NTNguyen13 commented 4 years ago

Hi, I have tried it again with the tsv.gz file, it has this error now:

Traceback (most recent call last):
  File "~/anaconda3/envs/charger/bin/charger", line 743, in <module>
    main( sys.argv[1:] )
  File "~/anaconda3/envs/charger/bin/charger", line 662, in main
    mutationTypes = mutationTypes , \
  File "~/anaconda3/envs/charger/lib/python2.7/site-packages/charger/charger.py", line 821, in getExternalData
    self.getClinVar( **kwargs )
  File "~/anaconda3/envs/charger/lib/python2.7/site-packages/charger/charger.py", line 842, in getClinVar
    clinvarSet = self.getMacClinVarTSV( macClinVarTSV )
  File "~/anaconda3/envs/charger/lib/python2.7/site-packages/charger/charger.py", line 887, in getMacClinVarTSV
    [ description , status ] = self.parseMacPathogenicity( fields[12:17] )
  File "~/anaconda3/envs/charger/lib/python2.7/site-packages/charger/charger.py", line 914, in parseMacPathogenicity
    isPathogenic = int( isPathogenic )
ValueError: invalid literal for int() with base 10: 'NM_005101.3:c.62G>A'

I saw similar issue in here: https://github.com/ding-lab/CharGer/issues/4 , I thought that was updated in the latest version, or I need to switch to older version of mac-clinvar?

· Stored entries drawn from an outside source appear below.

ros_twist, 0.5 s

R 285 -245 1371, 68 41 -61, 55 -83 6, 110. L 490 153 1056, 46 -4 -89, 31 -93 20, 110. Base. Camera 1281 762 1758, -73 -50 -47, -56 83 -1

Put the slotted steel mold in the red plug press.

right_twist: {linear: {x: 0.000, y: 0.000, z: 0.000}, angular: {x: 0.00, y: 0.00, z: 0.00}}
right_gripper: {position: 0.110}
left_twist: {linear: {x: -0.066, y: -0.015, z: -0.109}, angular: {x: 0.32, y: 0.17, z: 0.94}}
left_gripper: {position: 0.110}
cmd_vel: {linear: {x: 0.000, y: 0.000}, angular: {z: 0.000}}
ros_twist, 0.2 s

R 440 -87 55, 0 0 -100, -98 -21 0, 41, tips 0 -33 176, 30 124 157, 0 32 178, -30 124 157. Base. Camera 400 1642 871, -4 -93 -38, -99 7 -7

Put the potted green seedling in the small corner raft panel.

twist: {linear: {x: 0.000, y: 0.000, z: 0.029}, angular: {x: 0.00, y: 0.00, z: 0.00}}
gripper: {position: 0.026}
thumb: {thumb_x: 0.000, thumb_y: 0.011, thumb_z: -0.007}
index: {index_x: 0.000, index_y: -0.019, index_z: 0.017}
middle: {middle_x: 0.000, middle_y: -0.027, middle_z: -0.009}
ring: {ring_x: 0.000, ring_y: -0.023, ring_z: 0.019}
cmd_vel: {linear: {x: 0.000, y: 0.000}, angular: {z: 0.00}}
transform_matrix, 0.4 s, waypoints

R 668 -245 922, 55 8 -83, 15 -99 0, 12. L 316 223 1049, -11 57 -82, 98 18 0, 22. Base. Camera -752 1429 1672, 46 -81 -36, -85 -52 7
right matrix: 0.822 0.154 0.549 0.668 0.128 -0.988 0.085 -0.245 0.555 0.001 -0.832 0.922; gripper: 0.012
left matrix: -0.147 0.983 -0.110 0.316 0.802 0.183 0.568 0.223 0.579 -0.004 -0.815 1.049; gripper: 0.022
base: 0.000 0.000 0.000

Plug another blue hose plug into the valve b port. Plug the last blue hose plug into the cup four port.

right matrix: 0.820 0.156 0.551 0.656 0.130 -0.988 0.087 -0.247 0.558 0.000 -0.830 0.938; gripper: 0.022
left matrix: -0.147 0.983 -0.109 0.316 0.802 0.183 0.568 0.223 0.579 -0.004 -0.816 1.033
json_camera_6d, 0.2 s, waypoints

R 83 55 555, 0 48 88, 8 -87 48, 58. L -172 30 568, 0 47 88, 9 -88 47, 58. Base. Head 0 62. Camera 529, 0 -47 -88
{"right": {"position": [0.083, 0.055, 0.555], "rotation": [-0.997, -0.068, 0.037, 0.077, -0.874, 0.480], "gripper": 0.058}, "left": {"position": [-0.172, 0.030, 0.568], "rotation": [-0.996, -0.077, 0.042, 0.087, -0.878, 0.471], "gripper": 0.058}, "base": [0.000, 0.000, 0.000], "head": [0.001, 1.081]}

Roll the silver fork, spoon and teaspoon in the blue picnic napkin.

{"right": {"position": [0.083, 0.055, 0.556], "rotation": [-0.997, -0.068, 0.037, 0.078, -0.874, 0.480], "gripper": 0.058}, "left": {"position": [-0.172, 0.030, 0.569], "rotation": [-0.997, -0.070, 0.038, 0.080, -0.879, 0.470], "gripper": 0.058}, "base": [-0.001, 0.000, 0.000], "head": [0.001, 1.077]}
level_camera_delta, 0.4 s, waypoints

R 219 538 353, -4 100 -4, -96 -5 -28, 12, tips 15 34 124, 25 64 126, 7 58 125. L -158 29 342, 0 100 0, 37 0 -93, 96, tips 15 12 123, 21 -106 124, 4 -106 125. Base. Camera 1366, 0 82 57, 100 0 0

NTNguyen13 commented 4 years ago

I tried the older version of mac-clinvar, it has a lot of warning like this but charger can still run:

biomine warning: del not found in conversion tables
biomine::variant::mafvariant Warning: could not find amino acid change or intronic change
  Hint: Is the input amino acid change column correct?
    Problem variant:  RAB39B:X:154490187-154490187A>G::NM_171998.3:c.543A>G::NP_741995.1:p.  --  p.Thr181=
biomine::variant::mafvariant Warning: could not find amino acid change or intronic change
  Hint: Is the input amino acid change column correct?
    Problem variant:  RAB39B:X:154490238-154490238C>T::NM_171998.3:c.492C>T::NP_741995.1:p.  --  p.Phe164=
biomine::variant::mafvariant Warning: could not find amino acid change or intronic change
  Hint: Is the input amino acid change column correct?
    Problem variant:  RAB39B:X:154490457-154490457T>C::NM_171998.3:c.273T>C::NP_741995.1:p.  --  p.Ile91=
ccwang002 commented 4 years ago

Looks like the new version is not compatible due to the change in the column order. Please ignore the warnings for now. We are fixing it in the 0.6 version.

Please re-open this issue if there is additional follow-up. Thanks!